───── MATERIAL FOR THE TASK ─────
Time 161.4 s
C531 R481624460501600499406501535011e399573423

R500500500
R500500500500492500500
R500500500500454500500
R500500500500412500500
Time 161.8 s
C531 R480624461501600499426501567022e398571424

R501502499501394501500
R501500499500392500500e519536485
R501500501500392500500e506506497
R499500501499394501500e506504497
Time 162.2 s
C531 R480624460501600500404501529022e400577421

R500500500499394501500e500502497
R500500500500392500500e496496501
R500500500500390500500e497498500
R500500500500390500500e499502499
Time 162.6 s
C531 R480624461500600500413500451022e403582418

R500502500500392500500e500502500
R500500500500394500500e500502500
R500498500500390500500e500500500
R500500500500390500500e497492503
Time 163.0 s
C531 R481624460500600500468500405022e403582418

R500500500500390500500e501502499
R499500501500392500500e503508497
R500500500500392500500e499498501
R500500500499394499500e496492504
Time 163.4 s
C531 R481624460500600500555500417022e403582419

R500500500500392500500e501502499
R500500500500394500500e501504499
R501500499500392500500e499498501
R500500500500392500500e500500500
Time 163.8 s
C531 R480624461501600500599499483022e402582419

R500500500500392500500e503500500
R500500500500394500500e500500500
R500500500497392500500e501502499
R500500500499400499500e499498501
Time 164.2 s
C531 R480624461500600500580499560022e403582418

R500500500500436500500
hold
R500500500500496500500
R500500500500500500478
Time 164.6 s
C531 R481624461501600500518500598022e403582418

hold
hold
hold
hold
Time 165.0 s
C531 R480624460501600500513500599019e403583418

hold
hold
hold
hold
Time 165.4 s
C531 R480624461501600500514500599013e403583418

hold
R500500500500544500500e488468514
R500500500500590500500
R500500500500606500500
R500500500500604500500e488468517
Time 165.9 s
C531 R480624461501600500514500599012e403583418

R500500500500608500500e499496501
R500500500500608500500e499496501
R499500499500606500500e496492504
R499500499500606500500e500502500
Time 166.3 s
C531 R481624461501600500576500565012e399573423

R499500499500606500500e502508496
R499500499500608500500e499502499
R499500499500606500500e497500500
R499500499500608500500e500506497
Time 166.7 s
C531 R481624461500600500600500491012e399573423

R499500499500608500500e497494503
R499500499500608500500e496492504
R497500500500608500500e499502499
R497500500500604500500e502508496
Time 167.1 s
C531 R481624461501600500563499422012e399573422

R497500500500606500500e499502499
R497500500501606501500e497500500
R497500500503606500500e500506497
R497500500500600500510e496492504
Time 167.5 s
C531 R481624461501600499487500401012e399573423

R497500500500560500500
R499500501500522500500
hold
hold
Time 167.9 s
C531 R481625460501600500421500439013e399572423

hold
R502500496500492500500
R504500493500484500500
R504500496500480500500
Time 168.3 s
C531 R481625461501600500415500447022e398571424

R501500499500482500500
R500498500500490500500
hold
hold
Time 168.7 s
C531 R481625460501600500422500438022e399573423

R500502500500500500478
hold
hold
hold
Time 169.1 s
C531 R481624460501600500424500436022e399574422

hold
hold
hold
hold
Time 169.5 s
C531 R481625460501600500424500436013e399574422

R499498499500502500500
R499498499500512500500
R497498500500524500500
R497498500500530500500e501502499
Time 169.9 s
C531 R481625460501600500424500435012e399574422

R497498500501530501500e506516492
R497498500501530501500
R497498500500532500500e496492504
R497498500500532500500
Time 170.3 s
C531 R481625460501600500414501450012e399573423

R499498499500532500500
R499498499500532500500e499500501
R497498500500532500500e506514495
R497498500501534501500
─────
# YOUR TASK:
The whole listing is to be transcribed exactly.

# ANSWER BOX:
Time 161.4 s
C531 R481624460501600499406501535011e399573423

R500500500
R500500500500492500500
R500500500500454500500
R500500500500412500500
Time 161.8 s
C531 R480624461501600499426501567022e398571424

R501502499501394501500
R501500499500392500500e519536485
R501500501500392500500e506506497
R499500501499394501500e506504497
Time 162.2 s
C531 R480624460501600500404501529022e400577421

R500500500499394501500e500502497
R500500500500392500500e496496501
R500500500500390500500e497498500
R500500500500390500500e499502499
Time 162.6 s
C531 R480624461500600500413500451022e403582418

R500502500500392500500e500502500
R500500500500394500500e500502500
R500498500500390500500e500500500
R500500500500390500500e497492503
Time 163.0 s
C531 R481624460500600500468500405022e403582418

R500500500500390500500e501502499
R499500501500392500500e503508497
R500500500500392500500e499498501
R500500500499394499500e496492504
Time 163.4 s
C531 R481624460500600500555500417022e403582419

R500500500500392500500e501502499
R500500500500394500500e501504499
R501500499500392500500e499498501
R500500500500392500500e500500500
Time 163.8 s
C531 R480624461501600500599499483022e402582419

R500500500500392500500e503500500
R500500500500394500500e500500500
R500500500497392500500e501502499
R500500500499400499500e499498501
Time 164.2 s
C531 R480624461500600500580499560022e403582418

R500500500500436500500
hold
R500500500500496500500
R500500500500500500478
Time 164.6 s
C531 R481624461501600500518500598022e403582418

hold
hold
hold
hold
Time 165.0 s
C531 R480624460501600500513500599019e403583418

hold
hold
hold
hold
Time 165.4 s
C531 R480624461501600500514500599013e403583418

hold
R500500500500544500500e488468514
R500500500500590500500
R500500500500606500500
R500500500500604500500e488468517
Time 165.9 s
C531 R480624461501600500514500599012e403583418

R500500500500608500500e499496501
R500500500500608500500e499496501
R499500499500606500500e496492504
R499500499500606500500e500502500
Time 166.3 s
C531 R481624461501600500576500565012e399573423

R499500499500606500500e502508496
R499500499500608500500e499502499
R499500499500606500500e497500500
R499500499500608500500e500506497
Time 166.7 s
C531 R481624461500600500600500491012e399573423

R499500499500608500500e497494503
R499500499500608500500e496492504
R497500500500608500500e499502499
R497500500500604500500e502508496
Time 167.1 s
C531 R481624461501600500563499422012e399573422

R497500500500606500500e499502499
R497500500501606501500e497500500
R497500500503606500500e500506497
R497500500500600500510e496492504
Time 167.5 s
C531 R481624461501600499487500401012e399573423

R497500500500560500500
R499500501500522500500
hold
hold
Time 167.9 s
C531 R481625460501600500421500439013e399572423

hold
R502500496500492500500
R504500493500484500500
R504500496500480500500
Time 168.3 s
C531 R481625461501600500415500447022e398571424

R501500499500482500500
R500498500500490500500
hold
hold
Time 168.7 s
C531 R481625460501600500422500438022e399573423

R500502500500500500478
hold
hold
hold
Time 169.1 s
C531 R481624460501600500424500436022e399574422

hold
hold
hold
hold
Time 169.5 s
C531 R481625460501600500424500436013e399574422

R499498499500502500500
R499498499500512500500
R497498500500524500500
R497498500500530500500e501502499
Time 169.9 s
C531 R481625460501600500424500435012e399574422

R497498500501530501500e506516492
R497498500501530501500
R497498500500532500500e496492504
R497498500500532500500
Time 170.3 s
C531 R481625460501600500414501450012e399573423

R499498499500532500500
R499498499500532500500e499500501
R497498500500532500500e506514495
R497498500501534501500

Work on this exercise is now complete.